My favorite answer a child can give:    [courtesy of Pat Miller's workshops]
All young children understand people going to school to learn things.  They go to school themselves and they see lots of young people and adults who take classes and attend school. 
When friends ask why they don't live with their mom, but with me I teach them several possible answers.

1- XXX really likes taking care of kids , so she is taking care of me while my mom can't.   [Sometimes that is enough of an answer and the friend's curiosity is satisfied.] If they ask why the mom can't.....they can go to #2 or #3

2- It's private and I don't want to talk about it.  [A great chance to teach children that privacy is ok, that you don't have to answer a question just because it is asked.]

3- I'm staying with XXX while my mom and dad are studying about being parents.  [If they understand the "all people are better at some things than other things" this doesn't seem strange and kids can usually explain it easily.]

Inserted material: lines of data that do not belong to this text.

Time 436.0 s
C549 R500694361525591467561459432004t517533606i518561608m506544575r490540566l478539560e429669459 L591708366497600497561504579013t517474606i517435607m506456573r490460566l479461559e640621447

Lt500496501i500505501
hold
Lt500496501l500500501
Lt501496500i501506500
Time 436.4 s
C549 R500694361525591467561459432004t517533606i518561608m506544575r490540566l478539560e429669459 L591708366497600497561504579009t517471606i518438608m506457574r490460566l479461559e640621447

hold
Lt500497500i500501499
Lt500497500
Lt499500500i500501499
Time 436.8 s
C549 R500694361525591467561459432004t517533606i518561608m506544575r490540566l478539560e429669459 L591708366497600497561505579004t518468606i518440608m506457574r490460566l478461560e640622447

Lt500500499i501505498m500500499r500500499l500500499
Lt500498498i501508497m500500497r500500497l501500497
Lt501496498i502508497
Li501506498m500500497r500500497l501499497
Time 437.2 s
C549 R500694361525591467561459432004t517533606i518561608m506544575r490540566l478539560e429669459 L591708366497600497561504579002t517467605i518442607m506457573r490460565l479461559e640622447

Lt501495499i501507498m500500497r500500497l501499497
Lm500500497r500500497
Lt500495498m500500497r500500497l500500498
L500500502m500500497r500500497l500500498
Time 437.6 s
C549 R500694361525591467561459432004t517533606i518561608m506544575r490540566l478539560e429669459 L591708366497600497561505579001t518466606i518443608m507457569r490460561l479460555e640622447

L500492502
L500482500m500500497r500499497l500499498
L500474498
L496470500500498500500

All of these help a child out of a socially awkward situation, one where they might normally make up a lie to avoid a question they can't answer.  Children need to be taught how to handle social situations without lying. 

1 comment:

  1. I only read one entry and already I know we are simpatico. That we have one favorite movie and it's the same obscure one is wild enough. I also sing in my church choir. I'm so glad you found me! I'm going to follow your blog. I can tell that your stories and your writings are going to enrich my day. Thank you.